Automatic Reparameterisation of Probabilistic Programs Maria Gorinova, Dave Moore, Matt Hoffman [paper]
By creating an interpolation between the centered version and non-centered version of a graphical model one can find the optimal representation for sampling/inference.
Stochastic Differential Equations with Variational Wishart Diffusions Martin Jørgensen, Marc Deisenroth, Hugh Salimbeni [paper]
When one wants to represent noise with a non-stationary full covariance depending on time a Wishart process helps to determine it. The technique use GPs for the cholesky parameters and present a low-rank approximation for efficiency
Stochastic Gradient and Langevin Processes Xiang Cheng, Dong Yin, Peter Bartlett, Michael Jordan [paper]
Show equivalence between Stochastic Gradient Descent (SGD) and Langeving processes (them again!)
Variance Reduction and Quasi-Newton for Particle-Based Variational Inference Michael Zhu, Chang Liu, Jun Zhu [paper]
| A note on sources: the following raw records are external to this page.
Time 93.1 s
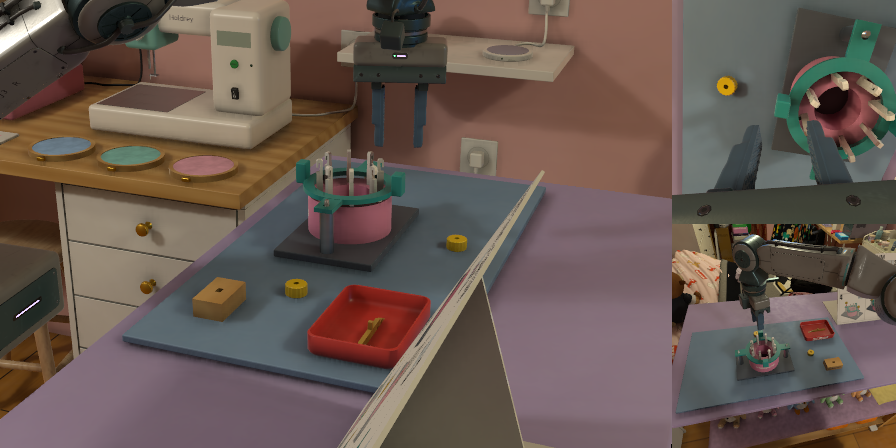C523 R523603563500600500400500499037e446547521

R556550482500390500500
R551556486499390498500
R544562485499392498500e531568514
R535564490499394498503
Preconditioners for optimization are not straight forward in the particle-based optimization framework. This work aims at solving that
Learning the Stein Discrepancy for Training and Evaluating Energy-Based Models without Sampling Will Grathwohl, Kuan-Chieh Wang, Jörn Jacobsen, David Duvenaud, Richard Zemel [paper]
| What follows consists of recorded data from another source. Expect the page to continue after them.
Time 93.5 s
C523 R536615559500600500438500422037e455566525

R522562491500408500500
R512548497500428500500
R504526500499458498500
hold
Stein Discrepancy is complicated to use, and the kernelized versions has a lot of flaws, instead they propose to learn a constrained neural net to replace the kernel and obtain better results
Non-convex Learning via Replica Exchange Stochastic Gradient MCMC Wei Deng, Qi Feng, Liyao Gao, Faming Liang, Guang Lin [paper]
One runs two processes with very different stepsize, there is then a chance for the sampler to switch between the two chains, allowing for a compromise between exploration and exploitation.
Handling the Positive-Definite Constraint in the Bayesian Learning Rule Wu Lin, Mark Schmidt, Emti Khan [paper]
In order to optimize a positive-definite matrix, they propose to add a corrective term (through information geometry) to ensure the PD constraint is kept.
Due to COVID the conference was naturally online, which was for me a double-edged sword. On one hand it is amazing to be able to parse the presentations one by one and to take time to understand each topic. On the other hand, the lack of physical presence made it quasi-impossible to network with other people.
I went to a few poster sessions, aka local Zoom meetings, and it was definitely a slightly awkward experience. You suddenly end up in front of the multiple authors. It definitely puts a lot more pressure. If there is one point that needs to be improved it is this one!